Sparkling wine, technically, is any wine that contains carbon dioxide bubbles, which means beverages like prosecco, cava, sekt, and yes, champagne, are all included in the category. However, what differentiates these different types of sparkling wine from each other are where they were made and how they got their fizz.
In many European winemaking countries, there are strict limits on how winemakers can label wine depending on where it was made and what kind of grapes are in it.
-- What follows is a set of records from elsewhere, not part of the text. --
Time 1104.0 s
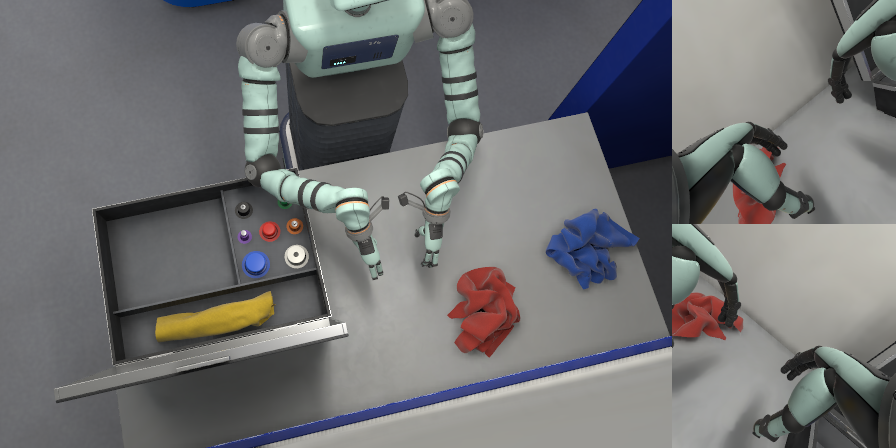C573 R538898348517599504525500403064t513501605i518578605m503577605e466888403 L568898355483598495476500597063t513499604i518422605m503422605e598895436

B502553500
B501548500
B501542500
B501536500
For example, prosecco is an Italian sparkling wine that's usually made from glera grapes, while Spanish c ava is made from macabeu, parellada, and xarello grapes, according to Boston Magazine.
When it comes to quality and the strict guidelines governing its creation, champagne is on a different level.
Champagne, by definition (and European law), comes from the Champagne region in France, and is generally made with chardonnay, pinot noir, and pinot munier grapes (although there are several other grapes permitted, these are the most common ones). The grapes also must be grown in Champagne, which is known for its mild climate and mineral-rich soil, and the juice must undergo a very precise process to make the resulting beverage. After the liquid undergoes an initial effervescence treatment to give it its bubbles, all potential champagnes are subject to the "méthode Champenoise," or the "traditional method."
Unlike a sparkling wine like prosecco, which oftentimes undergoes the second fermentation in a big vat, champagnes go through the process in each individual bottle, making it much more specialized and complex. A liqueur de tirage (a wine solution of sugar and yeast) is added to the wine base, which starts off the process. This accounts for champagne's notoriously high price tag.
It's important to note, however, that many winemakers use the specialized "méthod Champenoise" on other sparkling wines using different grapes, such as vineyards in the United States or other parts of Europe. However, because these wines aren't derived from grapes grown in the Champagne region, they technically don't qualify as champagne. Many are equally delicious and very high quality, however, and your choice should come down to individual taste and preference.
With champagne and other sparkling wines, there are a few other things to take into consideration when picking your bottle, namely how sweet you want your sips to be. If you pick a "Brut" bottle, expect a refreshment that's very dry on the palate. Weirdly enough, an "Extra Dry" sparkling wine is actually the opposite of what you'd think because it's sweeter than "Brut." The order of sparkling wines from driest to sweetest goes: Brut, Extra Dry or Extra Sec, Sec, Demi-Sec and Doux, so keep that in mind when you're perusing your grocery store.
Again, your bottle of bubbly should come down to your taste and preference, not what's most prestigious or most expensive, so I'd recommend grabbing a flute and sampling a few of the different options before making a final decision. Cheers!